- Born: Sumati Amberdekar 10 September 1916 Madhya Pradesh
- Died: 28 February 2007 (aged 90) Kolkata
- Genres: Hindustani classical music
- Occupations: vocalist, musicologist

= Sumati Mutatkar =

Vidushi Sumati Mutatkar (10 September 1916 – 28 February 2007) was an Indian classical music vocalist and musicologist from the Agra gharana of Hindustani classical music, and a Professor of Department of Music in University of Delhi.

She was awarded the highest award of the Sangeet Natak Akademi, India's National Academy for Music, Dance and Drama, for lifetime achievement, the 1979 Sangeet Natak Akademi Fellowship and the Padma Shri in 1999, by Government of India. She was also awarded the Kalidas Samman by the Government of Madhya Pradesh in 2001-2002.

==Early life and training==

She was born in Balaghat in the then province of C.P. and Berar, the oldest child of Gajanan Amberdekar, a judge, and Sundari Subedar.

She received training in Hindustani classical music from various teachers, including Pandit Rajabhaiya Poochwale of Gwalior gharana, Ustad Vilayat Hussain Khan of Agra gharana, and Pandit Anant Manohar Joshi and Ustad Mushtaq Hussain Khan (d. 1964) of the Rampur gharana. She was, however, primarily a student of Pandit S. N. Ratanjankar. at the Bhatkhande Music Institute—earlier known as the Marris College—in Lucknow.

==Career==

In 1953, she joined as the Director of Music at the All India Radio (AIR) and subsequently became Deputy Chief Producer of Music. Later, in 1968 she joined the Faculty of Music and Fine Arts, at the Delhi University, eventually retiring in September 1981 as the Dean of the Faculty. During her tenure, she supervised numerous research programs in the field of music, as well published several books on the subject.

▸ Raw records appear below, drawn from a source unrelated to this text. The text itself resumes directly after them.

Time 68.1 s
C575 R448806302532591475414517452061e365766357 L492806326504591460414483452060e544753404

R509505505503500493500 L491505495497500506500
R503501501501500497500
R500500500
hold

She died on 28 February 2007, at a private hospital in Kolkata, after a brief bronchial illness at the age of 91; she was survived by her daughter.

==Bibliography==

- Shrikrishna Narayan Ratanjankar 'Sujan': a many splendoured genius. Lotus Collection, 2001. ISBN 81-7436-175-8.
- Geet Nijhari : Sumit Mutakar Rachit Bandisho Ka Sangrah ( Hindi) . Kanishka Publishiners, 2002.
- Aspects of Indian music. Sangeet Natak Akademi, 2006. ISBN 81-7871-096-X.
- Sumati-Sangitabharanam: Gems of Indian Music and Musicology (Prof. Sumati Mutatkar Felicitation Volume), by Abha Kulshreshtha, Sumati Mutatkar, Jagdish Sahai. 1994. ISBN 81-85268-31-2.